Vou falar-lhes dum Reino Maravilhoso. Embora muitas pessoas digam que não, sempre houve e haverá reinos maravilhosos neste mundo. O que é preciso, para os ver, é que os olhos não percam a virgindade original diante da realidade, e o coração, depois, não hesite. Ora, o que pretendo mostrar, meu e de todos os que queiram merecê-lo, não só existe, como é dos mais belos que se possam imaginar. Começa logo porque fica no cimo de Portugal, como os ninhos ficam no cimo das árvores para que a distância os torne mais impossíveis e apetecidos. E quem namora ninhos cá de baixo, se realmente é rapaz e não tem medo das alturas, depois de trepar e atingir a crista do sonho, contempla a própria bem-aventurança.
Vê-se primeiro um mar de pedras. Vagas e vagas sideradas, hirtas e hostis, contidas na sua força desmedida pela mão inexorável dum Deus criador e dominador. Tudo parado e mudo. Apenas se move e se faz ouvir o coração no peito, inquieto, a anunciar o começo duma grande hora. De repente, rasga a crosta do silêncio uma voz de franqueza desembainhada: - Para cá do Marão, mandam os que cá estão!...
Sente-se um calafrio. A vista alarga-se de ânsia e de assombro. Que penedo falou? Que terror respeitoso se apodera de nós?
Mas de nada vale interrogar o grande oceano megalítico, porque o nume invisível ordena:
- Entre!
A gente entra, e já está no Reino Maravilhoso.
A autoridade emana da força interior que cada qual traz do berço. Dum berço que oficialmente vai de Vila Real a Chaves, de Chaves a Bragança, de Bragança a Miranda, de Miranda a Régua.
Um mundo! Um nunca acabar de terra grossa, fragosa, bravia, que tanto se levanta a pino num ímpeto de subir ao céu, como se afunda nuns abismos de angústia, não se sabe por que telúrica contrição.

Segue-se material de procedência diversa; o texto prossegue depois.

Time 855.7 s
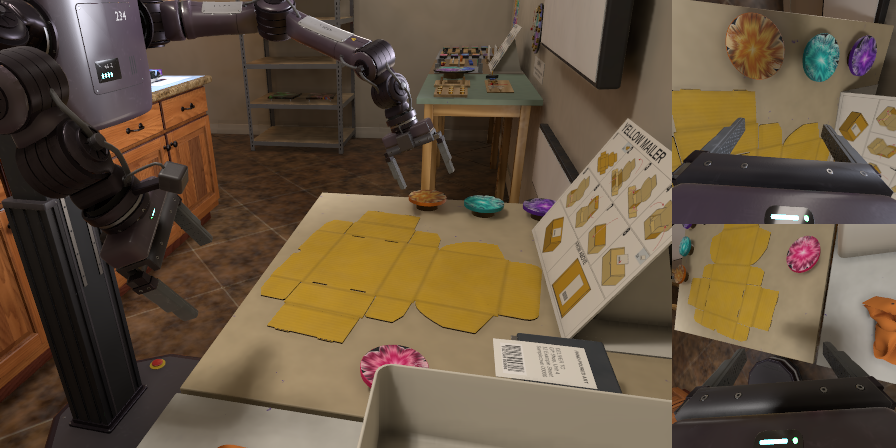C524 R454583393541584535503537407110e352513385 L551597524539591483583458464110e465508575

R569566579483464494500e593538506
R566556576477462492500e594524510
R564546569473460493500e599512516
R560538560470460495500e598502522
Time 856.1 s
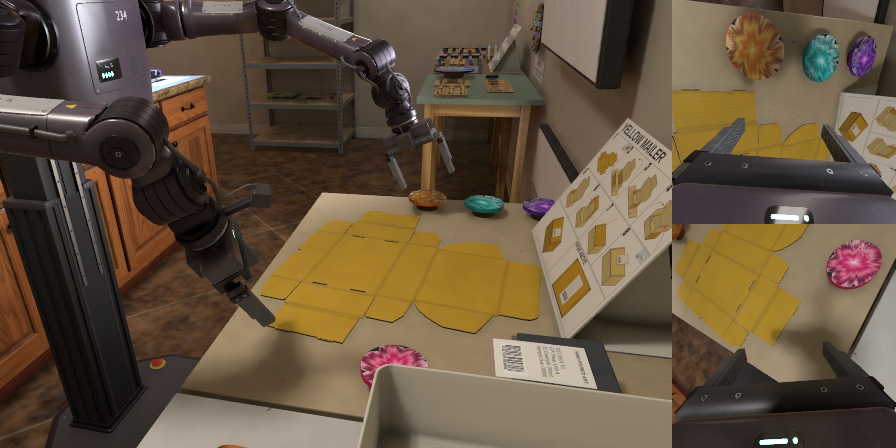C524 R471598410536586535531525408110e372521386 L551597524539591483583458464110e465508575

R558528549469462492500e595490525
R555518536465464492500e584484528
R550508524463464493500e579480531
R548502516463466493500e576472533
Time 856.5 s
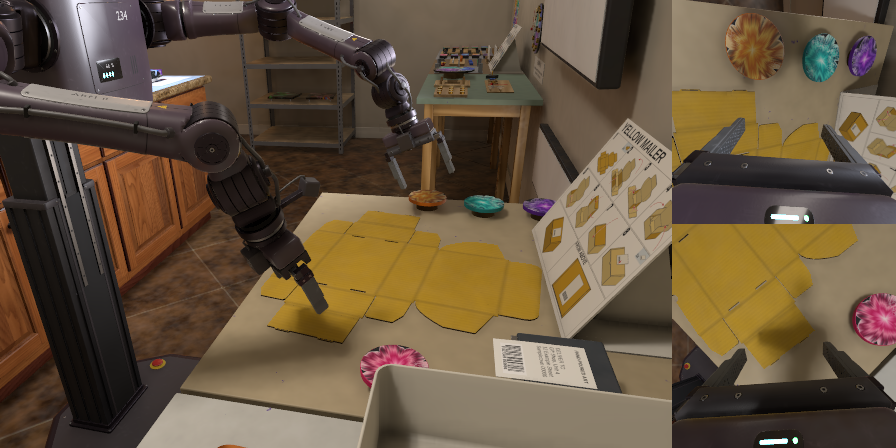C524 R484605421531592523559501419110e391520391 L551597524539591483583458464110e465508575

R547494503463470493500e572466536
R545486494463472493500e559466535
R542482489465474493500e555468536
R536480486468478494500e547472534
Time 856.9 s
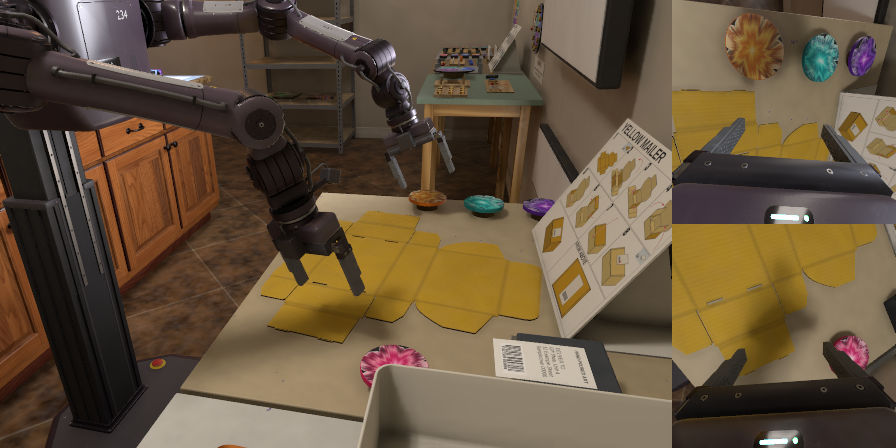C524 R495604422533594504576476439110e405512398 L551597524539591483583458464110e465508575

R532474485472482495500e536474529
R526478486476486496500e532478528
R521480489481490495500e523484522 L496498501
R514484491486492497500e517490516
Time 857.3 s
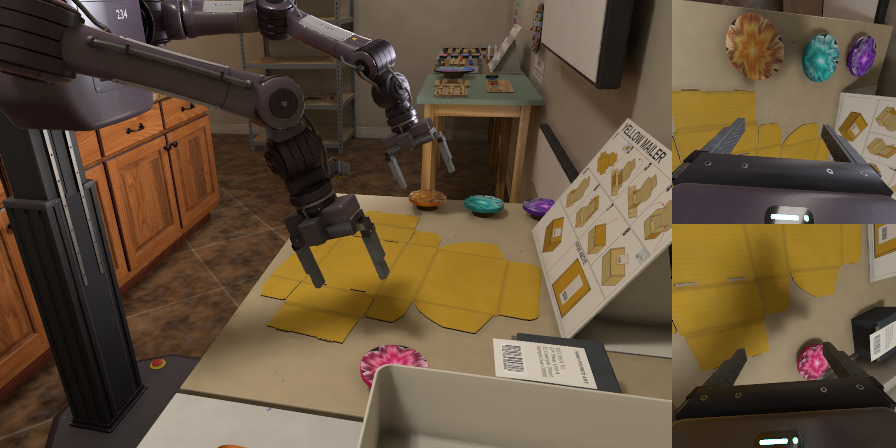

Terra-Quente e Terra-Fria. Léguas e léguas de chão raivoso, contorcido, queimado por um sol de fogo ou por um frio de neve. Serras sobrepostas a serras. Montanhas paralelas a montanhas. Nos intervalos, apertados entre os rios de água cristalina, cantantes, a matar a sede de tanta angústia. E de quando em quando, oásis da inquietação que fez tais rugas geológicas, um vale imenso, dum húmus puro, onde a vista descansa da agressão das penedias. Mas novamente o granito protesta. Novamente nos acorda para a força medular de tudo. E são outra vez serras, até perder de vista.
Não se vê por que maneira este solo é capaz de dar pão e vinho. Mas dá. Nas margens de um rio de oiro, crucificado entre o calor do céu que de cima o bebe e a sede do leito que de baixo o seca, erguem-se os muros do milagre. Em íngremes socalcos, varandins que nenhum palácio aveza, crescem as cepas como os manjericos às janelas. No Setembro, os homens deixam as eiras da Terra-Fria e descem, em rogas, a escadaria do lagar de xisto. Cantam, dançam e trabalham. Depois sobem. E daí a pouco há sol engarrafado a embebedar os quatro cantos do mundo.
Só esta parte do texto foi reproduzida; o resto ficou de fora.